Use this option when including low-confidence draft genomes,
e.g use --lca-order Complete_Genome --lca-order Chromosome to
prioritize more complete assemblies.
Keep in mind that this option takes considerably longer.
使用krakenuniq分析数据命令参数说明
Usage: krakenuniq --report-file FILENAME [options] <filename(s)>
Options:
--db NAME Name for Kraken DB (default: none)
--threads NUM Number of threads (default: 1)
--fasta-input Input is FASTA format
--fastq-input Input is FASTQ format
--gzip-compressed Input is gzip compressed
--bzip2-compressed Input is bzip2 compressed
--hll-precision INT Precision for HyperLogLog k-mer cardinality estimation, between 10 and 18 (default: 12)
--exact Compute exact cardinality instead of estimate (slower, requires memory proportional to cardinality!)
--quick Quick operation (use first hit or hits)
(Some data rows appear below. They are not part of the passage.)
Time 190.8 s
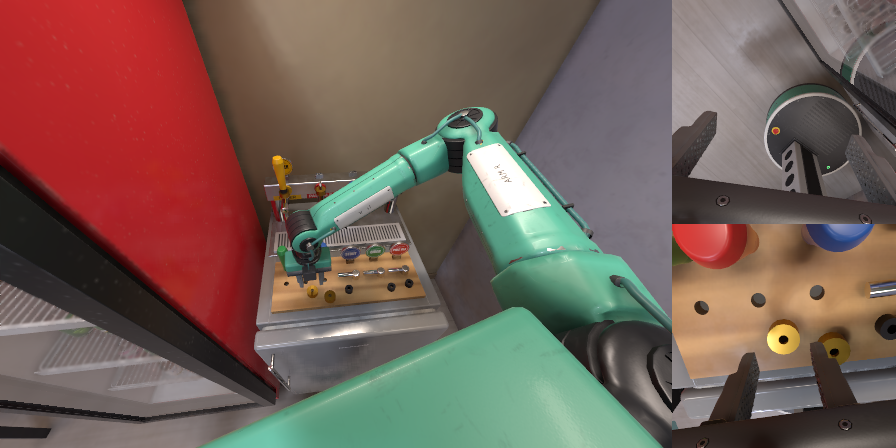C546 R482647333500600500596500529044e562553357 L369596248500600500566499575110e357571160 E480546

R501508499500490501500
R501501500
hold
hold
--min-hits NUM In quick op., number of hits req'd for classification
NOTE: this is ignored if --quick is not specified
--unclassified-out FILENAME
Print unclassified sequences to filename
--classified-out FILENAME
Print classified sequences to filename
--output FILENAME Print output to filename (default: stdout); "off" will
suppress normal output
--only-classified-output
Print no Kraken output for unclassified sequences
--preload Loads DB into memory before classification
--paired The two filenames provided are paired-end reads
--check-names Ensure each pair of reads have names that agree
with each other; ignored if --paired is not specified
--help Print this message
--version Print version information
Experimental:
--uid-mapping Map using UID database
If none of the *-input or *-compressed flags are specified, and the
file is a regular file, automatic format detection is attempted.